Sunday, July 9, 2023

Letters We Wish We'd Written Dept. -- Overreach

 

In today's Washington Post:

According to George F. Will’s July 4 op-ed, “From Barrett, a finger wag to executive overreach,” the “major questions doctrine,” as articulated by Justice Amy Coney Barrett in the student loan case, “has emerged organically from judicial reasoning about executive overreaching that is encouraged by Congress underperforming its duty to be clear.” But Mr. Will ignored that the doctrine substitutes extreme judicial overreach for purported executive branch excesses. The Supreme Court’s right-wing majority — including Justice Barrett — has yet to articulate any clear, objective standards for determining when a rule is “major” enough to trigger the intense judicial skepticism (if not outright result-orientation) the doctrine prescribes. Accordingly, it gives license to any five members of the court to jettison any environmental, public health or consumer protection regulations with which they disagree simply by declaring them “major” and then saying that Congress did not speak with ideal specificity — even when the plain language of a statute encompasses the executive branch action.

At least when the executive allegedly overreaches in implementing a law, there is a fundamental check and balance built into the constitutional framework: elections. But when the life-tenured, unelected members of the Supreme Court do so, it is well nigh impossible for corrective action to be taken — especially in view of the congressional dysfunction to which Mr. Will alluded. Far from restoring “constitutional equilibrium” (as Mr. Will asserted), the major questions doctrine seriously subverts that balance by giving the least representative branch of government extraordinary power to dictate (or nullify) public policy.

Eric Glitzenstein, Washington

 

The Republican Supreme Court's rulings since the hurried installation of Amy Coney Barrett on the Court prior to the 2020 election have flowed from a desire, as some have put it, to overturn the 20th Century.  To the Republican supermajority, there's no such thing as precedent to stand in their way, and no such thing as establishing "standing" when it comes to accepting a case.  To paraphrase the letter writer, the least representative branch of government has extraordinary power to dictate or nullify public policy -- to which we would add "public policy that is often supported by the majority of Americans."  

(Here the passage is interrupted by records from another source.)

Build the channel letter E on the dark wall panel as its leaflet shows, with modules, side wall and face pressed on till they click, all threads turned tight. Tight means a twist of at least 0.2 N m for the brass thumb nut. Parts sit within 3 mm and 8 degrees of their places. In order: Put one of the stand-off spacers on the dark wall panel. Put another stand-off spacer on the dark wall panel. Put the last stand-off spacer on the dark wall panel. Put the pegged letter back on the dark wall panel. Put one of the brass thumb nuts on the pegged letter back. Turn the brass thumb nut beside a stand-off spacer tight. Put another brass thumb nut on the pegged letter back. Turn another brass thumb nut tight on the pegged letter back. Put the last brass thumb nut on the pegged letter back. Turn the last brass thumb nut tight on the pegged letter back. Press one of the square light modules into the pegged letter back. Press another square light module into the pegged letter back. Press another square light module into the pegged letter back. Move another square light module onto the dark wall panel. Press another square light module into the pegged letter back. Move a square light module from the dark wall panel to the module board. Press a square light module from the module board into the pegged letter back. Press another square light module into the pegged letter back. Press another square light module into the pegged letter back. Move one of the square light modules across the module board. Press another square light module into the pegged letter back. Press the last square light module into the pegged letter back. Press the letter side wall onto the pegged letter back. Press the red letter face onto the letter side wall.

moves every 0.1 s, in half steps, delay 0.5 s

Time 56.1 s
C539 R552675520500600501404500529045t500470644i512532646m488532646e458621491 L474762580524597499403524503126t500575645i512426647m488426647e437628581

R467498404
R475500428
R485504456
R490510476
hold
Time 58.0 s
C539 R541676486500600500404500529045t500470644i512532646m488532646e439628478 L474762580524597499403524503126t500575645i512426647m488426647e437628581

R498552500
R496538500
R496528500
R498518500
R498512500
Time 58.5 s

We hope and believe the backlash to this rogue, radical Republican court will manifest itself in the 2024 election.  There are early signs that one cohort in particular -- young voters -- are being energized by recent Republican Supreme Court decisions and intend to take it out on Republican candidates next year.  We already know the Dobbs decision backlash helped Democrats in the 2022 off- year elections. That decision, stripping women of their reproductive freedom, was just the start of the damage the Republican Supreme Court has done to our country.  As injury piles on injury, the motivation grows to boot the radicals from office so we can have true, necessary reform of the Republican Supreme Court.